Im Arzthaftungsrecht gilt seit den 1980er Jahren der Grundsatz: „Was nicht dokumentiert ist, gilt als nicht erbracht“. Nach ständiger BGH-Rechtsprechung gibt es beim Beweis der Aufklärung faktisch aber ein „in dubio pro medicus“: Im Zweifel können Ärzt*innen den ihnen obliegenden Beweis einer ordnungsgemäßen Aufklärung auch durch Schilderung einer regelmäßigen Aufklärungsübung erbringen (sog. „immer-so“- Rechtsprechung).
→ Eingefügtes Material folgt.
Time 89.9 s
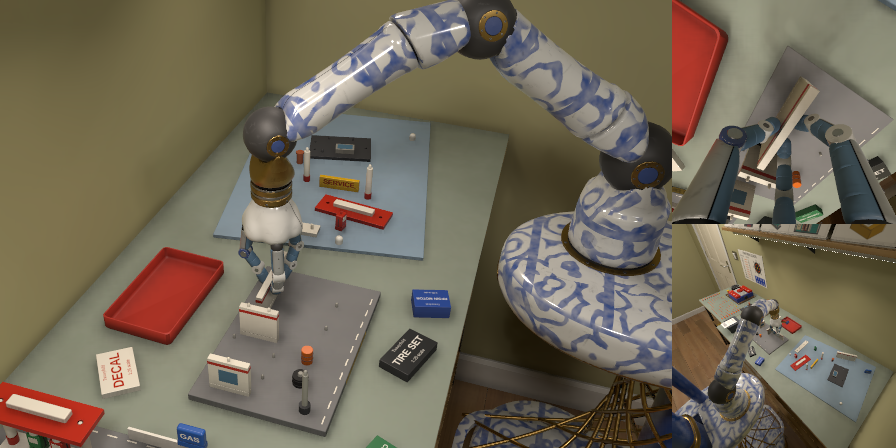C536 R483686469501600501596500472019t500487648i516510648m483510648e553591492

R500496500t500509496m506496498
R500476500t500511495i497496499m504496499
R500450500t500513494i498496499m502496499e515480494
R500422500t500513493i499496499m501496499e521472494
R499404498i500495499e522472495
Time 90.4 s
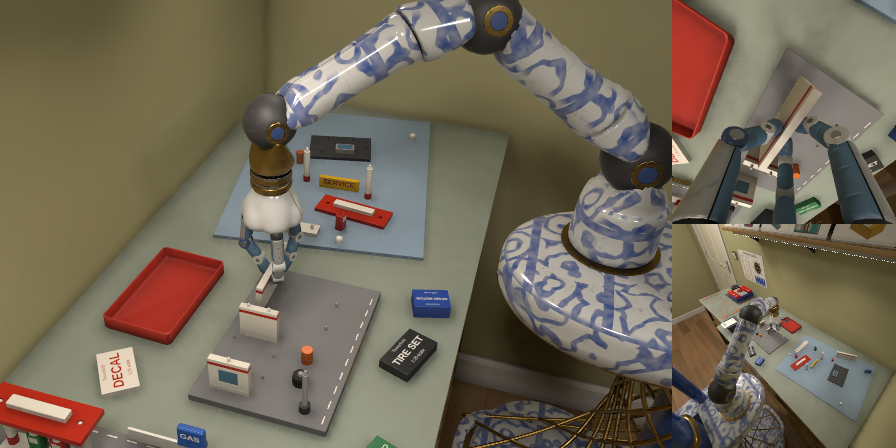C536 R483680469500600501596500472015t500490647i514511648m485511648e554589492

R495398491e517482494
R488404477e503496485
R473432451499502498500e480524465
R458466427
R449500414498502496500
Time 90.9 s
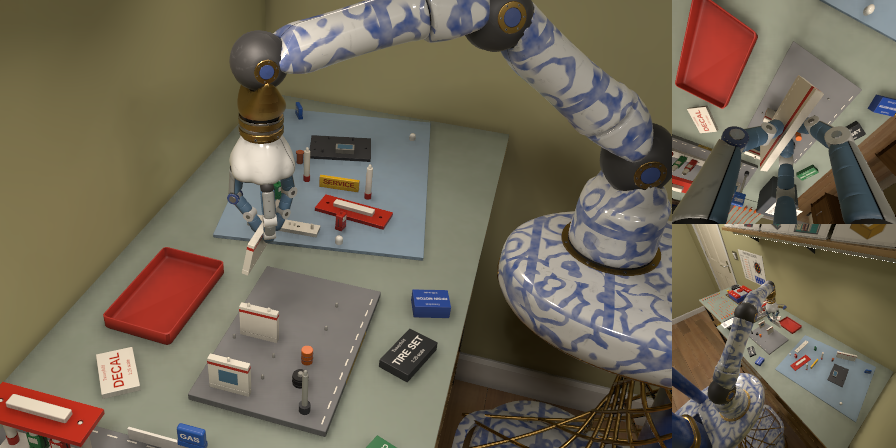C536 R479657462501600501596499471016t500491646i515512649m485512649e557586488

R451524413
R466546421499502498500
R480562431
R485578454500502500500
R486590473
In Einzelfällen kann das Instrument des „immer-so-Beweises“ für Ärzt*innen also ein Rettungsanker bei unvollständigen Behandlungsunterlagen sein. Allerdings gerät die BGH-Rechtsprechung unter zunehmende Kritik. Aus ärztlicher Sicht kann es zwar durchaus nachvollziehbar sein, dass wegen einer Vielzahl von Behandlungen eine Dokumentation nicht vollständig geführt wurde. Trotzdem ist der „immer-so-Beweis“ nur ein Indiz und kein „echtes“ Beweismittel. Der BGH hilft der Behandlerseite mit seiner bisherigen Rechtsprechung in einer Art über eine Beweisnot hinweg, die mit den Beweislastregeln aus dem Patientenrechtegesetz aus dem Jahr 2013 rechtlich nicht zwingend vereinbar ist. Ob der BGH in künftigen, ähnlich gelagerten Fällen daran festhält, bleibt abzuwarten.